Barbara Kay: Trump’s rhetoric didn’t cause this massacre

People pay their respects at a memorial to shooting victims outside the Tree of Life synagogue in Pittsburgh, Penn., on Oct. 29, 2018.

The Sabbath massacre in Pittsburgh’s Tree of Life synagogue was the deadliest attack on Jews in U.S. history, but it is not the first time Jews in the United States have been targeted for attack while at worship.

In 1960, a 16-year-old boy threw a bomb into a synagogue in Gladsden, Ala., but it didn’t explode. The would-be massacrist then shot and injured two people fleeing the building. Before that, in 1958, a bomb made of 54 dynamite sticks was thrown into the Temple Beth-El in Birmingham, Ala., and it, too, failed to explode. If it had, it could have killed hundreds.

Nobody remembers disasters that fail to happen. But these near-misses should remind us that evil walks among us at all times, not just “in the age of Trump,” a phrase one continually hears, and that some twisted minds, yearning for a unitary explanation that accounts for their own failures as well as all the other perceived problems in the world, fasten on The Jews.

They should also remind us that sporadic hate crimes, even horrific massacres, should not be blamed on an authority figure, however obnoxious, unless that leader actually embodies an inherently hateful ideology or political policy.

So yes, Kristallnacht could be blamed squarely on Hitler and the Nazi party, because racial purity and anti-Semitism were integral aspects of that platform, with violence condoned or encouraged. Terrorism in Europe and Israel can be blamed on Islamist groups, because hatred of Jews and Western culture is inherent to radical Islam, and because such groups proudly and publicly take credit for the carnage.
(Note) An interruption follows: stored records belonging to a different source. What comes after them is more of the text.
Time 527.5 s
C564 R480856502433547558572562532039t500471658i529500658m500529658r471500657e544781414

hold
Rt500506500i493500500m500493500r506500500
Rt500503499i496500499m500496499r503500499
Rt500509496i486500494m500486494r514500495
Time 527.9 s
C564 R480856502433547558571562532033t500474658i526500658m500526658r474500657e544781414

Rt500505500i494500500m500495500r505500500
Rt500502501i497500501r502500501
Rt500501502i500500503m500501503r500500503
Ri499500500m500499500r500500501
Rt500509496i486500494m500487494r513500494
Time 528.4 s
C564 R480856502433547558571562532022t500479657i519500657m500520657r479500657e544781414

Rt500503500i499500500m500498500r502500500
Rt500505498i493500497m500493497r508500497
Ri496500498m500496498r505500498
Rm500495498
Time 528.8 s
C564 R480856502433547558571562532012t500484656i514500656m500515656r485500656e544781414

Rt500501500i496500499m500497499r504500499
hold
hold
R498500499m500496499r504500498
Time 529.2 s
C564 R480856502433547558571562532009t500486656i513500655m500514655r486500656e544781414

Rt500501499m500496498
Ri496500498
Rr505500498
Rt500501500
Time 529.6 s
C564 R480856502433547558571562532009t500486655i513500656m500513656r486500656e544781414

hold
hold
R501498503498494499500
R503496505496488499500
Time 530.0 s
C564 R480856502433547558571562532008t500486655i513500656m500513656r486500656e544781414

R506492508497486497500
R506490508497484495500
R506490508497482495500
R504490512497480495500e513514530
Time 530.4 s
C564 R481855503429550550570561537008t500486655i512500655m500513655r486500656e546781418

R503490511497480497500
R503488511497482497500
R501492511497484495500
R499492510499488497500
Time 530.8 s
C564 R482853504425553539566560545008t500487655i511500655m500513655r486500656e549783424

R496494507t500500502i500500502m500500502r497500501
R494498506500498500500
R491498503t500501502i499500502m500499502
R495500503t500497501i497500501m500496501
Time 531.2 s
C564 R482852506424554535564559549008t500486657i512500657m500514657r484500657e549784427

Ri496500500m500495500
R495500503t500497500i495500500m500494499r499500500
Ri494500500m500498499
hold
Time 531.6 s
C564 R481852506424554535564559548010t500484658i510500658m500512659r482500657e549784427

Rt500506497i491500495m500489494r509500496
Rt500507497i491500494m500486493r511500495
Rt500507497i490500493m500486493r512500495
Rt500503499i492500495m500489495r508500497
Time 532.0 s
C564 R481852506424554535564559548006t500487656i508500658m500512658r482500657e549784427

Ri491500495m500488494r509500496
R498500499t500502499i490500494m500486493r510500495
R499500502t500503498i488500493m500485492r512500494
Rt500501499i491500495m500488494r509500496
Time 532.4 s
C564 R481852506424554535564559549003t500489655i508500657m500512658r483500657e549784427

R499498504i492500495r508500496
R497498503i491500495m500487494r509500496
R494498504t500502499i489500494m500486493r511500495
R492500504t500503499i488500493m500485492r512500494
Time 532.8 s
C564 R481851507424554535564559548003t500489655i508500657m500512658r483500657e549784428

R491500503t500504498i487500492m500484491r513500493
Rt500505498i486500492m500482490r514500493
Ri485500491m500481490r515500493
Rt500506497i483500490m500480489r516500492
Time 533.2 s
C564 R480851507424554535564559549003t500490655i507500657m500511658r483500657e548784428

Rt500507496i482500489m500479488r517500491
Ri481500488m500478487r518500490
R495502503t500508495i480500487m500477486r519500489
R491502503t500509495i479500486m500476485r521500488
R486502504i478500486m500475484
In North America, we can blame neo-Nazi groups and the social media they use for encouraging hatred of Jews, blacks and other minorities. Yet unlike many Islamism-inspired attacks, no organized white supremacist group praised Bowers or implied he acted on their behalf. Bowers was simply an extreme anti-Semite, churning day and night with ugly thoughts and barely contained impulses that finally burst their fragile bounds.

Trump is criticized for a tone that often promotes division among Americans for partisan ends. Fair enough. He’s also slammed for not repudiating these cretins unequivocally. But even if he had, what difference would that have made in this case? Bowers was contemptuous of Trump for his well-known Jewish connections and partiality to Israel. In one post on Gab.com, a site known for hate speech, Bowers wrote, “Trump is surrounded by k****”, “things will stay the course.” If he were inspired by Trump’s perceived indulgence of the alt-right, does it make sense that he would target people Trump identifies with? Would it not be more logical for him to target undocumented Latinos or Muslims, who have legitimate reasons to consider Trump hostile?

If you follow the “logic” that links the synagogue massacre to Trump, the same logic would have Justin Trudeau — widely perceived as hyper-sensitive to Muslim concerns — as the root cause for Alexandre Bissonnette’s rage erupting in the 2017 Quebec mosque massacre.

Are we going there? Some people might. Not me. Because then I would just as logically have to wonder if Obama was somehow to blame for the 2015 Charleston church massacre of nine black worshippers by white supremacist Dylann Roof, or consider the failed 1958 and 1960 synagogue bomb explosions somehow the fault of Dwight Eisenhower.

On Dec 6, 1989, lone wolf Marc Lepine massacred 14 women at Montreal’s École Polytechnique. He was not affiliated with any political movement, nor was he inspired by an ideological guru. Nobody blamed prime minister Brian Mulroney for the massacre, or the tense and divided political atmosphere around Meech Lake. Nor should they have. Lepine acted on the urgings of his personal demons.

But violence directed specifically against women was new and shocking. Swollen grief and anger demanded a vessel large enough to hold it all. Lepine was a lone wolf, but also a man. And feminists did place the blame for the massacre on what would soon be called the “toxic masculinity” inherent in all men. Society complied. That was morally wrong, and furthermore a great cultural mistake. The White Ribbon campaign the massacre inspired raised awareness around the issue of intimate partner violence, but the message was almost invariably linked to a demonization of men, which has encouraged mutual resentment and mistrust between the sexes.

All the individuals behind these attempted and successful acts of human slaughter are mysteries in the end. A divisive and volatile environment may further excite their dark passions, it is true. A national leader who is careless in his often divisive rhetoric does nothing to calm the social waters. But that’s a far cry from actually causing a massacre.

And so, when CNN asked Rabbi Jeffrey Myers if Trump would be welcome at the Tree of Life Synagogue, he wisely replied: “The President of the United States is always welcome. I am a citizen, he is my president. He is always welcome.” That was the right, that was the unifying, thing to say.